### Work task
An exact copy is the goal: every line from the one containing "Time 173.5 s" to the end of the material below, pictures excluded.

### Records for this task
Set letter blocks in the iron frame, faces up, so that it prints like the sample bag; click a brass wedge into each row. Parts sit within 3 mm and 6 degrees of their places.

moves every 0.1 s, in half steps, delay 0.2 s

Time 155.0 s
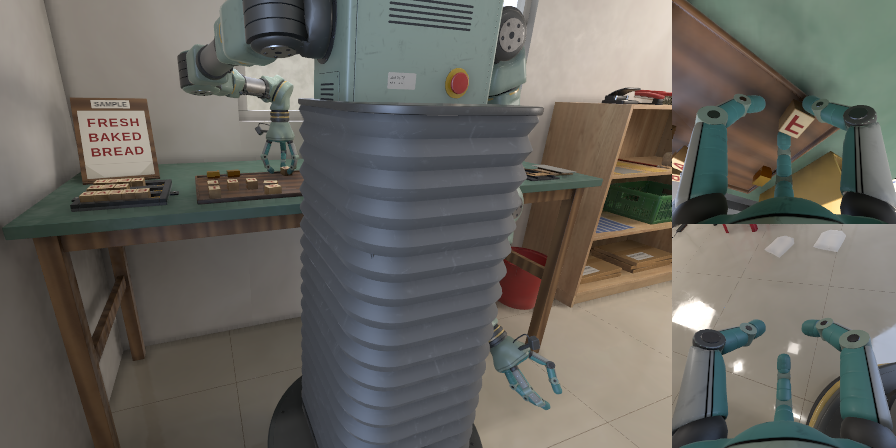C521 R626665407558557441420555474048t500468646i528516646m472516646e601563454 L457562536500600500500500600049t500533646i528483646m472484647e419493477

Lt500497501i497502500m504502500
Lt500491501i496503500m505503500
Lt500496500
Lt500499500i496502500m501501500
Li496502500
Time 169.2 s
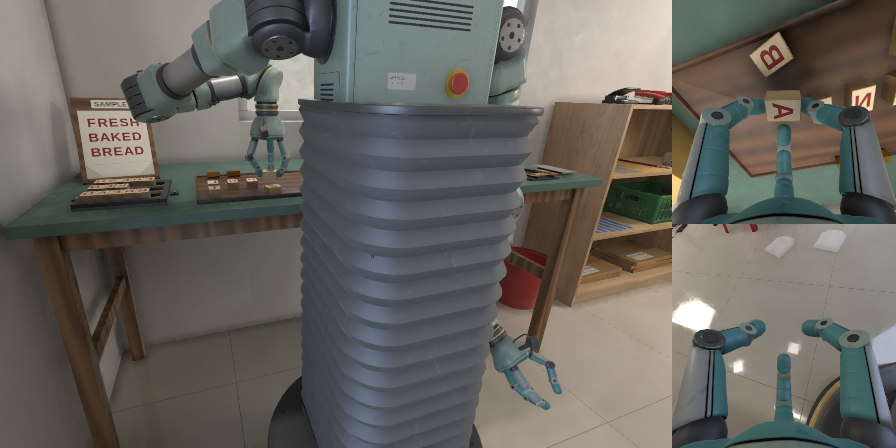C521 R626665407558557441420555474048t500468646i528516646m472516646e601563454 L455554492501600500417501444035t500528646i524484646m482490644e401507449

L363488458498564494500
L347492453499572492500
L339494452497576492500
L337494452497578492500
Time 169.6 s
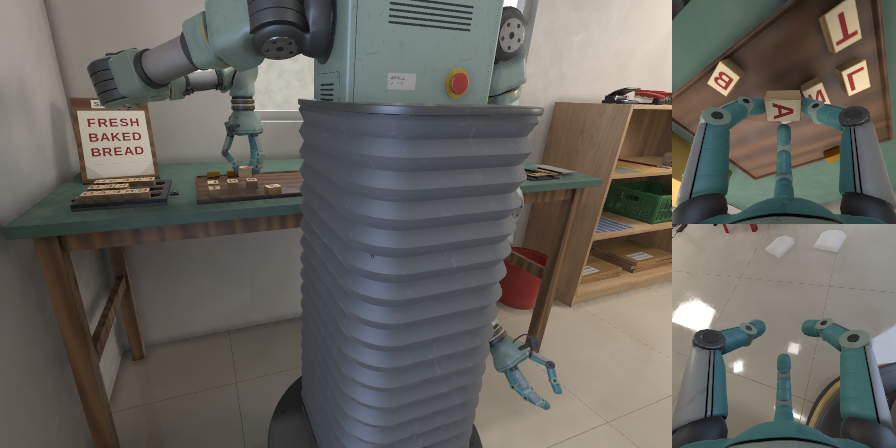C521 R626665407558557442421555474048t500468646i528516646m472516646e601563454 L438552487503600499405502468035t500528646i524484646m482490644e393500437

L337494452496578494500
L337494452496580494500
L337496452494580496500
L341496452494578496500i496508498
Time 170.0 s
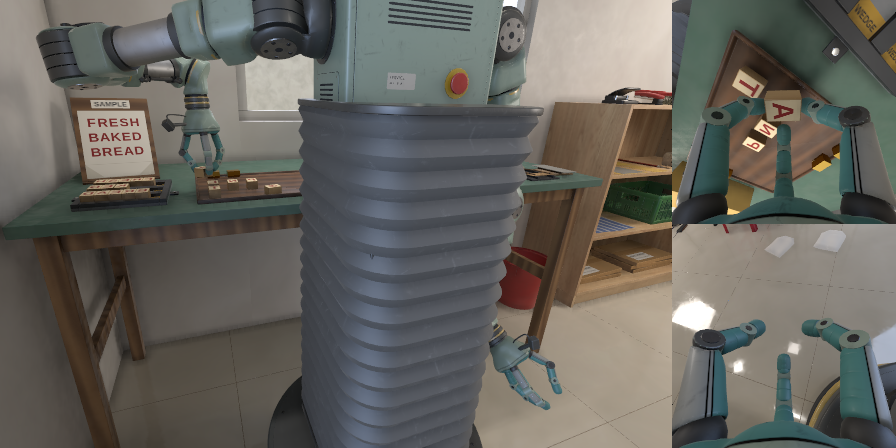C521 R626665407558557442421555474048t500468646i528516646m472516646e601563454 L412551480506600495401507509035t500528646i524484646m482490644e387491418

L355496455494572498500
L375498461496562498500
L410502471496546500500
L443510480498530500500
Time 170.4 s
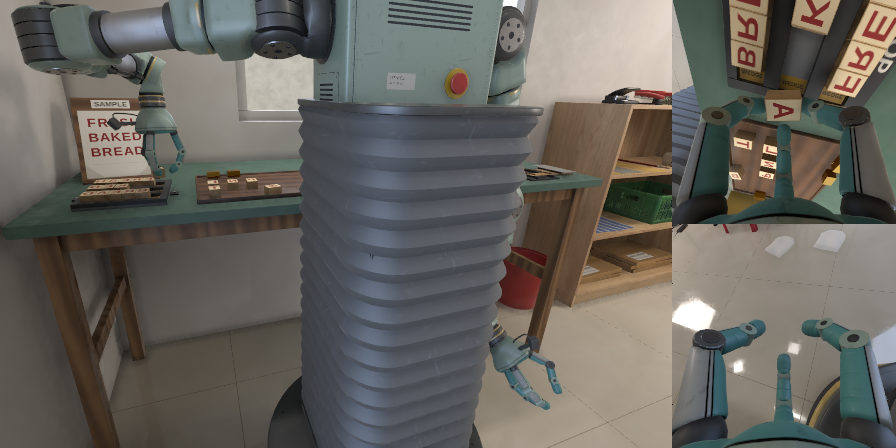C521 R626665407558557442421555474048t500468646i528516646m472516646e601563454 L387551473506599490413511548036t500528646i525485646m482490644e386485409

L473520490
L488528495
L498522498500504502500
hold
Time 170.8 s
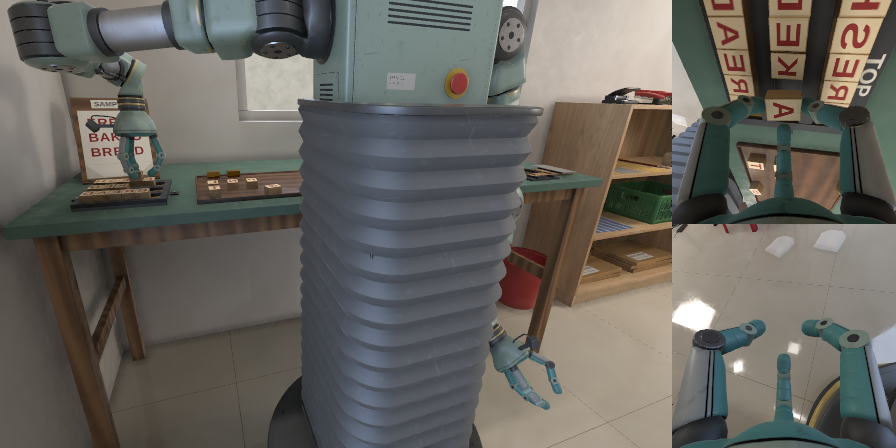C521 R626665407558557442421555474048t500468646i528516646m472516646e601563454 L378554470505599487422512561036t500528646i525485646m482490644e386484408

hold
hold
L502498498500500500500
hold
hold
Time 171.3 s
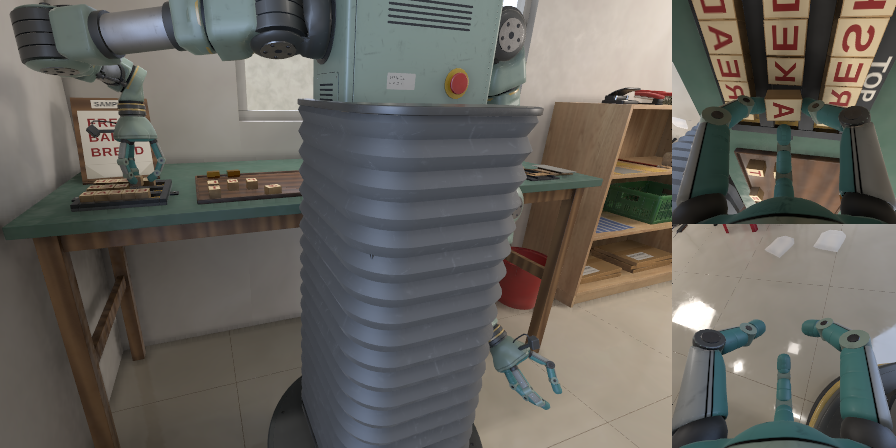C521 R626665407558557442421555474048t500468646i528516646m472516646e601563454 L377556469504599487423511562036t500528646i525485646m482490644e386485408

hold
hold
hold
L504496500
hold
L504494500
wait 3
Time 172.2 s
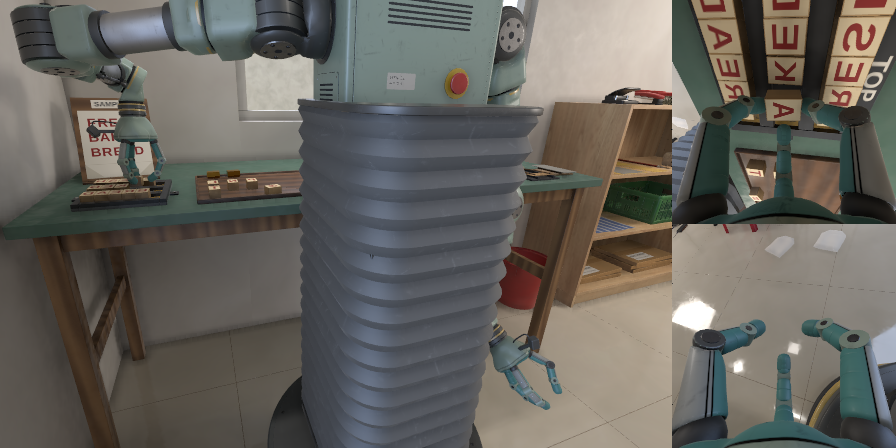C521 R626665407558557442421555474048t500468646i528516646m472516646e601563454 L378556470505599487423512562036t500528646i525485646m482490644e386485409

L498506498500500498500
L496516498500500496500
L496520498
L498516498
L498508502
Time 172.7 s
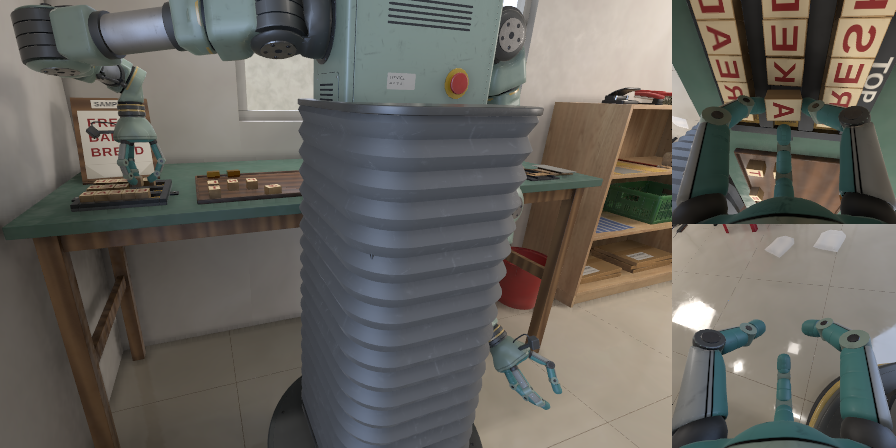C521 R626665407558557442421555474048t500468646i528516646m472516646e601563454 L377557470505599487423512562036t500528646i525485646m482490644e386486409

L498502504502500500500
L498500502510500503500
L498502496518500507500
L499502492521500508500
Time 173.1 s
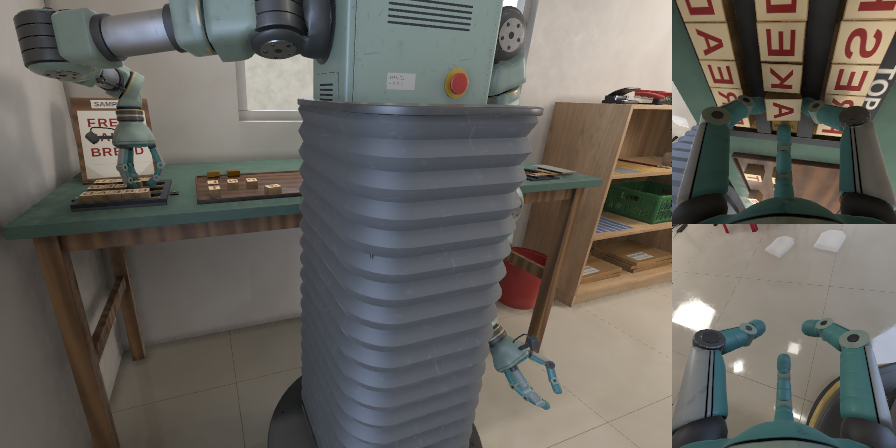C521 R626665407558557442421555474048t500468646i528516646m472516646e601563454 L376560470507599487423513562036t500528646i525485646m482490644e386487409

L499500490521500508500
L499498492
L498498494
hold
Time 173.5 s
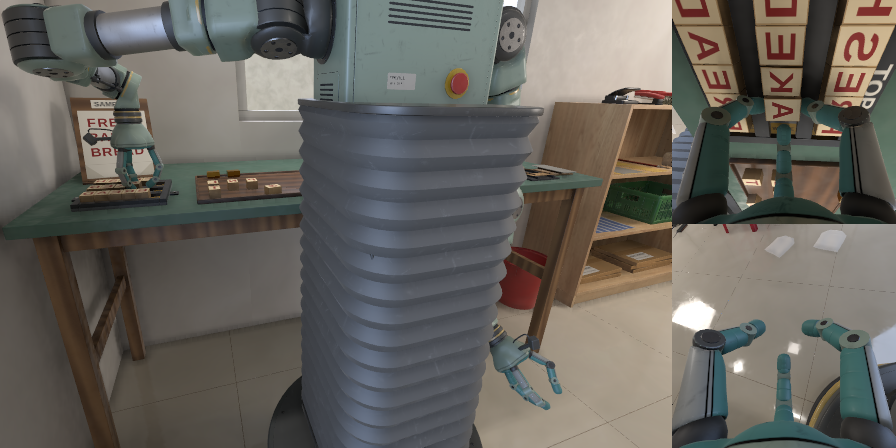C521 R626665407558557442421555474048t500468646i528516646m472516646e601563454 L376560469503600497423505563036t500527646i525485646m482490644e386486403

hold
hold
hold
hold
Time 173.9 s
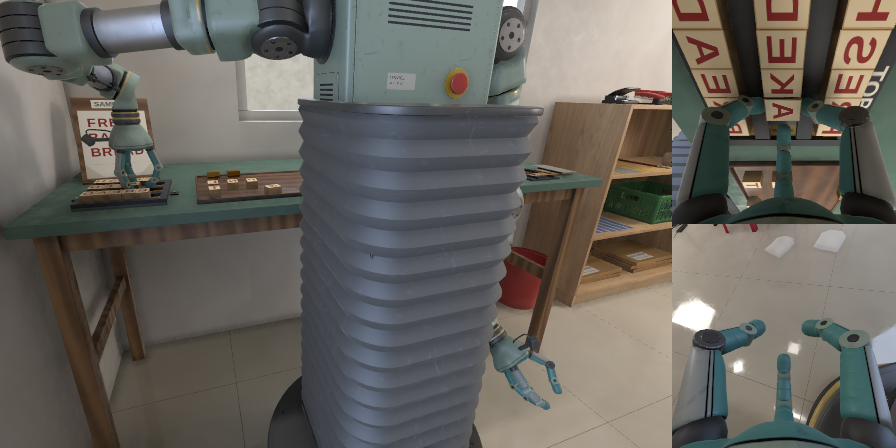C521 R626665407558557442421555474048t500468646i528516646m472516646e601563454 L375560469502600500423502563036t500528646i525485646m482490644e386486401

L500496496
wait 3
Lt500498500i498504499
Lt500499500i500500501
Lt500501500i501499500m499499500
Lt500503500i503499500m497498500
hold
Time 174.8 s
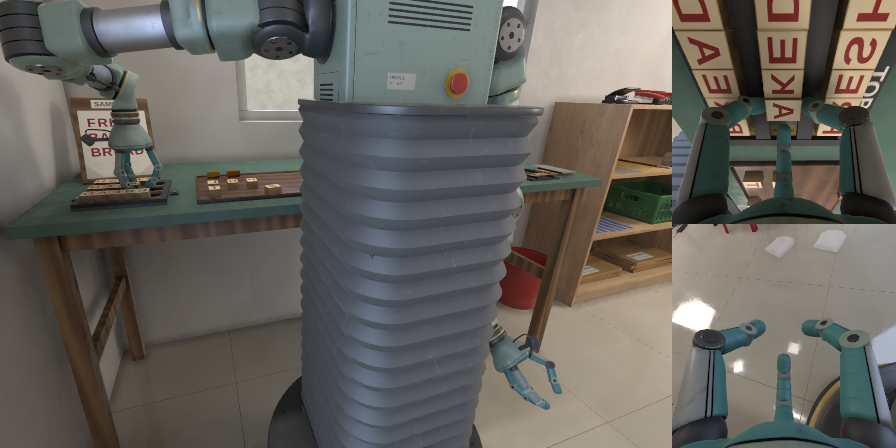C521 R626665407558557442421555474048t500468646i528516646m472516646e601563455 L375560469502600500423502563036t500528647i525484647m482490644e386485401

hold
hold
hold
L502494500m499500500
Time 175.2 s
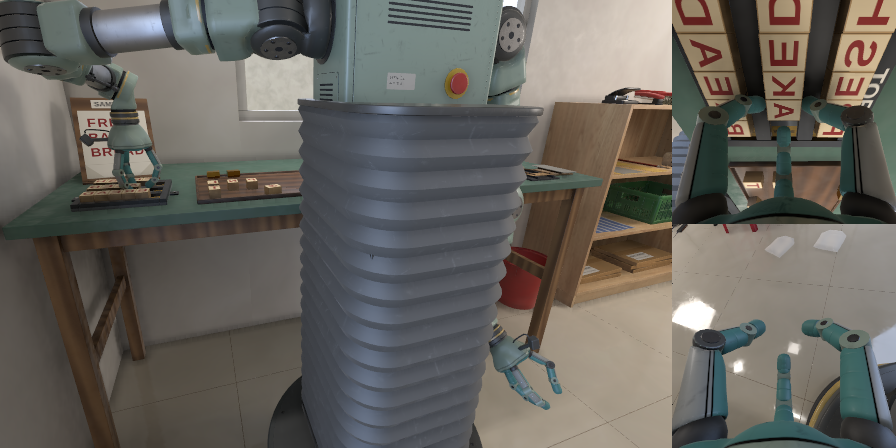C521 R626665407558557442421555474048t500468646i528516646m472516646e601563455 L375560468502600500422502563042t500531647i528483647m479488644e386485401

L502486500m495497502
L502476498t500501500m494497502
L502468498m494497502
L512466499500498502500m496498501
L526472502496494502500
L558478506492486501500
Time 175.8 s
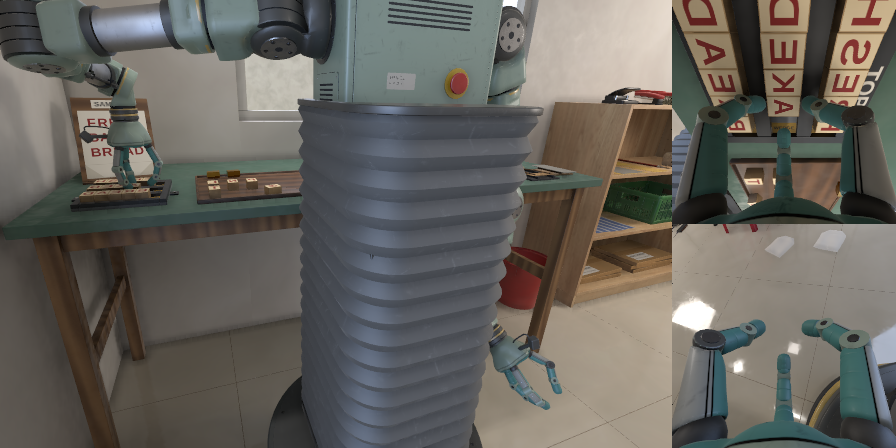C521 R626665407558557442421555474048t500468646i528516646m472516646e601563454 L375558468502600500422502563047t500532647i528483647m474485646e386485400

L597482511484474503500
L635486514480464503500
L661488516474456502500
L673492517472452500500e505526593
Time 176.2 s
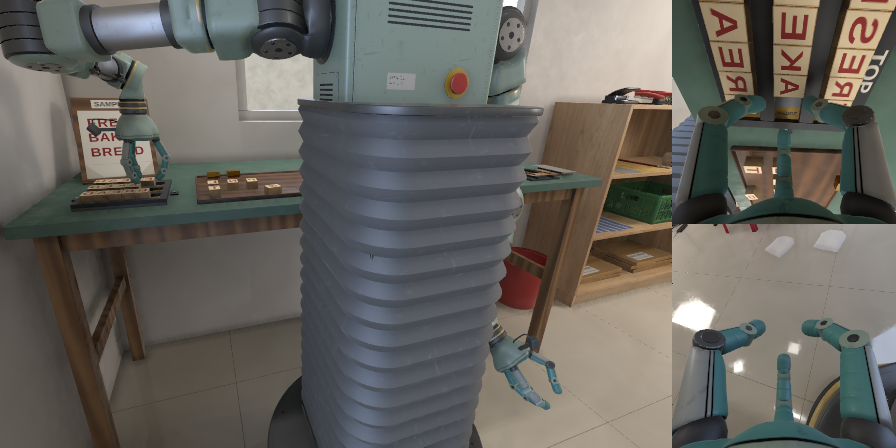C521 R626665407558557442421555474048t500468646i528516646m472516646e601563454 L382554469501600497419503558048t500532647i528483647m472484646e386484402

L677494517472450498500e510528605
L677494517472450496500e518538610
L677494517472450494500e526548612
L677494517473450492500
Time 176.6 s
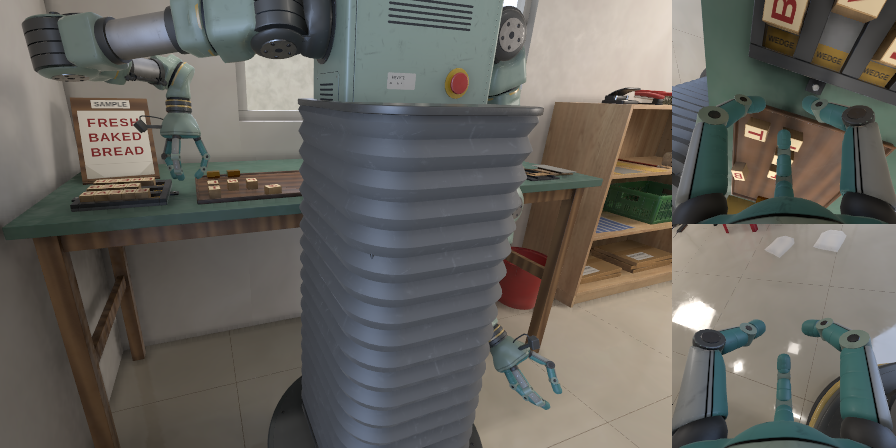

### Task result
Time 173.5 s
C521 R626665407558557442421555474048t500468646i528516646m472516646e601563454 L376560469503600497423505563036t500527646i525485646m482490644e386486403

hold
hold
hold
hold
Time 173.9 s
C521 R626665407558557442421555474048t500468646i528516646m472516646e601563454 L375560469502600500423502563036t500528646i525485646m482490644e386486401

L500496496
wait 3
Lt500498500i498504499
Lt500499500i500500501
Lt500501500i501499500m499499500
Lt500503500i503499500m497498500
hold
Time 174.8 s
C521 R626665407558557442421555474048t500468646i528516646m472516646e601563455 L375560469502600500423502563036t500528647i525484647m482490644e386485401

hold
hold
hold
L502494500m499500500
Time 175.2 s
C521 R626665407558557442421555474048t500468646i528516646m472516646e601563455 L375560468502600500422502563042t500531647i528483647m479488644e386485401

L502486500m495497502
L502476498t500501500m494497502
L502468498m494497502
L512466499500498502500m496498501
L526472502496494502500
L558478506492486501500
Time 175.8 s
C521 R626665407558557442421555474048t500468646i528516646m472516646e601563454 L375558468502600500422502563047t500532647i528483647m474485646e386485400

L597482511484474503500
L635486514480464503500
L661488516474456502500
L673492517472452500500e505526593
Time 176.2 s
C521 R626665407558557442421555474048t500468646i528516646m472516646e601563454 L382554469501600497419503558048t500532647i528483647m472484646e386484402

L677494517472450498500e510528605
L677494517472450496500e518538610
L677494517472450494500e526548612
L677494517473450492500
Time 176.6 s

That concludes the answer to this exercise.